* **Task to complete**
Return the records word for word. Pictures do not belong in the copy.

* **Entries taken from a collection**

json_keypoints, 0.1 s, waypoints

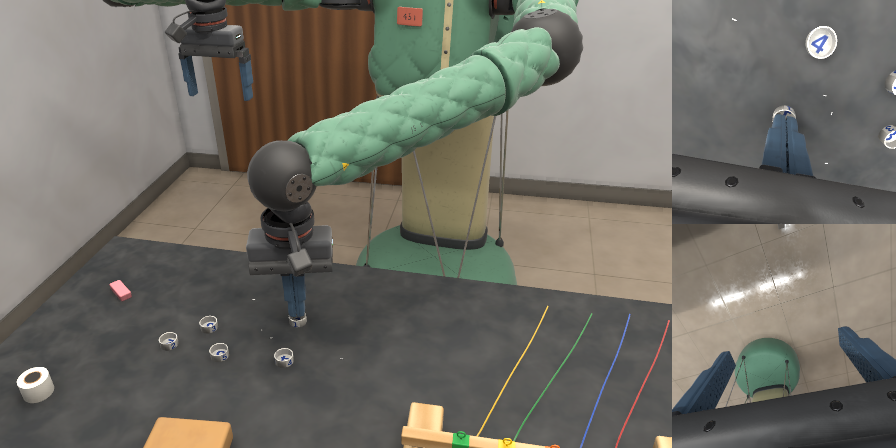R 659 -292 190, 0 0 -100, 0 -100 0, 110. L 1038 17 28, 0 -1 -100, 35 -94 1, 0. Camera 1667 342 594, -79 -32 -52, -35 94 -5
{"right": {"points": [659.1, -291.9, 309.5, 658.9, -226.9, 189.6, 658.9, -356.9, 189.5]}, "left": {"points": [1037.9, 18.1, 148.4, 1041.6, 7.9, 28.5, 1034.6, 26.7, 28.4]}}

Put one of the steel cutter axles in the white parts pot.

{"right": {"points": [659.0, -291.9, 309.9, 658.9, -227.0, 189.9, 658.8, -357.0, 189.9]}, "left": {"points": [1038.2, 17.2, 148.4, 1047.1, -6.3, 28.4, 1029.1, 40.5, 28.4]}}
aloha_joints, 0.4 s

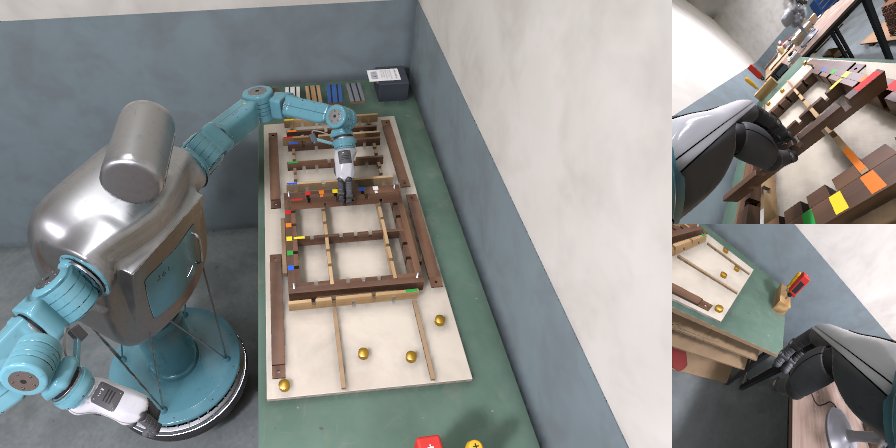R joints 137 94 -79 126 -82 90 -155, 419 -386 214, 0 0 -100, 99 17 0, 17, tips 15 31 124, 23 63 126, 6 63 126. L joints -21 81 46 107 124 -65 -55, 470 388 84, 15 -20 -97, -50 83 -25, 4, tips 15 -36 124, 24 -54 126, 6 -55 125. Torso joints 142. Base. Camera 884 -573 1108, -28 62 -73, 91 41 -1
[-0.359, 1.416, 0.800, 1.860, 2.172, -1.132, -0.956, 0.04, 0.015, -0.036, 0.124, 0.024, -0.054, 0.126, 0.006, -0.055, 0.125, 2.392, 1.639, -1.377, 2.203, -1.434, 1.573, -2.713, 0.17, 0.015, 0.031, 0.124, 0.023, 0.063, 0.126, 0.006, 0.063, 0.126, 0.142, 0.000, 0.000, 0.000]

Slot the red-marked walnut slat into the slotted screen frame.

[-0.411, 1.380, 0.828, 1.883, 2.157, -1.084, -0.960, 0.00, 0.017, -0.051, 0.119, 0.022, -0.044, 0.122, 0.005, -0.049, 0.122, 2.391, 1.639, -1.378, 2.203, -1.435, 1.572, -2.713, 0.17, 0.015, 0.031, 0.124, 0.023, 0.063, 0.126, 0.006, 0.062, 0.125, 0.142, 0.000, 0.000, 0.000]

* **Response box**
json_keypoints, 0.1 s, waypoints

R 659 -292 190, 0 0 -100, 0 -100 0, 110. L 1038 17 28, 0 -1 -100, 35 -94 1, 0. Camera 1667 342 594, -79 -32 -52, -35 94 -5
{"right": {"points": [659.1, -291.9, 309.5, 658.9, -226.9, 189.6, 658.9, -356.9, 189.5]}, "left": {"points": [1037.9, 18.1, 148.4, 1041.6, 7.9, 28.5, 1034.6, 26.7, 28.4]}}

Put one of the steel cutter axles in the white parts pot.

{"right": {"points": [659.0, -291.9, 309.9, 658.9, -227.0, 189.9, 658.8, -357.0, 189.9]}, "left": {"points": [1038.2, 17.2, 148.4, 1047.1, -6.3, 28.4, 1029.1, 40.5, 28.4]}}
aloha_joints, 0.4 s

R joints 137 94 -79 126 -82 90 -155, 419 -386 214, 0 0 -100, 99 17 0, 17, tips 15 31 124, 23 63 126, 6 63 126. L joints -21 81 46 107 124 -65 -55, 470 388 84, 15 -20 -97, -50 83 -25, 4, tips 15 -36 124, 24 -54 126, 6 -55 125. Torso joints 142. Base. Camera 884 -573 1108, -28 62 -73, 91 41 -1
[-0.359, 1.416, 0.800, 1.860, 2.172, -1.132, -0.956, 0.04, 0.015, -0.036, 0.124, 0.024, -0.054, 0.126, 0.006, -0.055, 0.125, 2.392, 1.639, -1.377, 2.203, -1.434, 1.573, -2.713, 0.17, 0.015, 0.031, 0.124, 0.023, 0.063, 0.126, 0.006, 0.063, 0.126, 0.142, 0.000, 0.000, 0.000]

Slot the red-marked walnut slat into the slotted screen frame.

[-0.411, 1.380, 0.828, 1.883, 2.157, -1.084, -0.960, 0.00, 0.017, -0.051, 0.119, 0.022, -0.044, 0.122, 0.005, -0.049, 0.122, 2.391, 1.639, -1.378, 2.203, -1.435, 1.572, -2.713, 0.17, 0.015, 0.031, 0.124, 0.023, 0.063, 0.126, 0.006, 0.062, 0.125, 0.142, 0.000, 0.000, 0.000]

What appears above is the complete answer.